Skye stared back at him silently now, all too aware of what she had just revealed and exactly how quickly the knowledge would spread through town once each authority had filled out his paperwork.
She was smart enough to know, though, that very, very soon she was going to have to tell Logan anyway. Tell him that as a matter of fact she had been with the Federal Bureau of Investigation since she was twenty-two years old.
But she didn’t have to tell him the whole story right now. Not yet. Her heart might not survive the rejection from the man who was slowly stealing her heart.
“Leave now.” His voice lowered, throbbing with warning, with danger.
“I’m sorry.” She finally found her voice as she fought the sudden realization of what her silence may have cost her. “I was going to tell you—”
“Now.”
She had to forcibly still the trembling of her lips and fight back the sudden fear.

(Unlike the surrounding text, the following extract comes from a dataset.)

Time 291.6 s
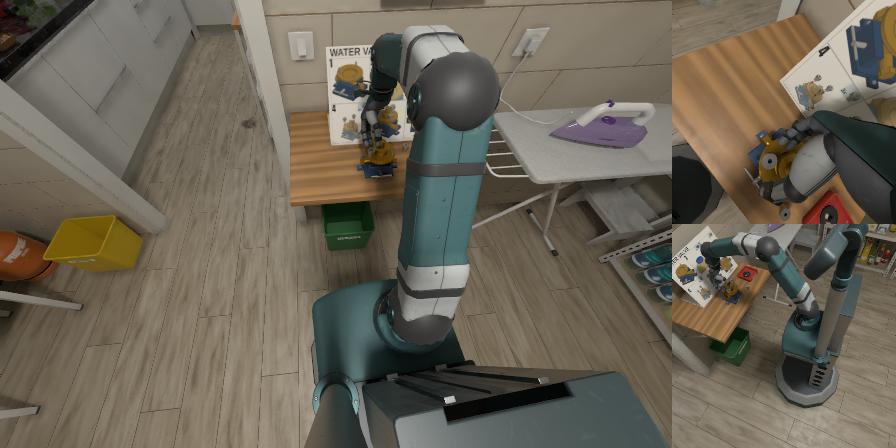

The fear that she might have lost him before she ever had him.
CHAPTER EIGHT
Slamming back into the house, Skye jerked the cell phone from the case at her hip and quickly hit a secured number.
“Damn. I think Detective Staton taught me some new cuss words,” her contact commented, his tone so low she could barely hear him.

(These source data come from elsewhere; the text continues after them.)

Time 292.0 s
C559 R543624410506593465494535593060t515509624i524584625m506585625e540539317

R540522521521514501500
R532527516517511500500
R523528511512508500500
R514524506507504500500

“No doubt,” she murmured. “Meet me somewhere. I want to see the crime scene.”
Silence met the demand.
“Don’t even bother coming up with excuses. I don’t have a lot of time before Staton has the director on my ass and I need to get this done.”
“You don’t want this,” he denied quietly. “Let it go, Skye. You have enough nightmares.”
Unfortunately, they’d covered each other’s asses enough that he would be well aware of her past, her loss, and her nightmares.
“I know where it is. I’ll go alone.”
She was gathering up her weapons, latex gloves, paper covers for her boots, and the bag she carried her evidence kit in.
“There’s nothing there, dammit,” he hissed. “Don’t you think I would have fucking found it? Just like I found the denim and the glove.”
“And did you tell anyone it was planted?” she snorted.
“Why do you think Archer was able to bargain for a chance to question Logan rather than being ordered to arrest him outright?” she was questioned fiercely. “For God’s sake, Skye, you can’t do this. You’re not ready for it.”
The sharp, hard facsimile of a laugh she emitted held a bitter vein of pain and anger. “Don’t bet on it. I have my gear and I’m rolling. You can meet me out there and give me validation if needed, or I can keep doing this myself. I’ve been on my own before. Haven’t I?”
It was a reminder.
Yes, she had been on her own, and she’d nearly paid dearly for it because the partner she’d had at the time had refused to listen to her.
Thankfully, this agent hadn’t been her partner at the time.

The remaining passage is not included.